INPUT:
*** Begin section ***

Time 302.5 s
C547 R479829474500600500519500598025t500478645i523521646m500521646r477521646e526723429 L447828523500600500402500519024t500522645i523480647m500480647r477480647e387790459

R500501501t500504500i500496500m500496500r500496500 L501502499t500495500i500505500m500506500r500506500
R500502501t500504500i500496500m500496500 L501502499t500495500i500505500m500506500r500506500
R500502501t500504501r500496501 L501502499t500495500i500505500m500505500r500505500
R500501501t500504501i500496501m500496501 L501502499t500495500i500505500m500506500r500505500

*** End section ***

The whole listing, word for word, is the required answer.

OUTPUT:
Time 302.5 s
C547 R479829474500600500519500598025t500478645i523521646m500521646r477521646e526723429 L447828523500600500402500519024t500522645i523480647m500480647r477480647e387790459

R500501501t500504500i500496500m500496500r500496500 L501502499t500495500i500505500m500506500r500506500
R500502501t500504500i500496500m500496500 L501502499t500495500i500505500m500506500r500506500
R500502501t500504501r500496501 L501502499t500495500i500505500m500505500r500505500
R500501501t500504501i500496501m500496501 L501502499t500495500i500505500m500506500r500505500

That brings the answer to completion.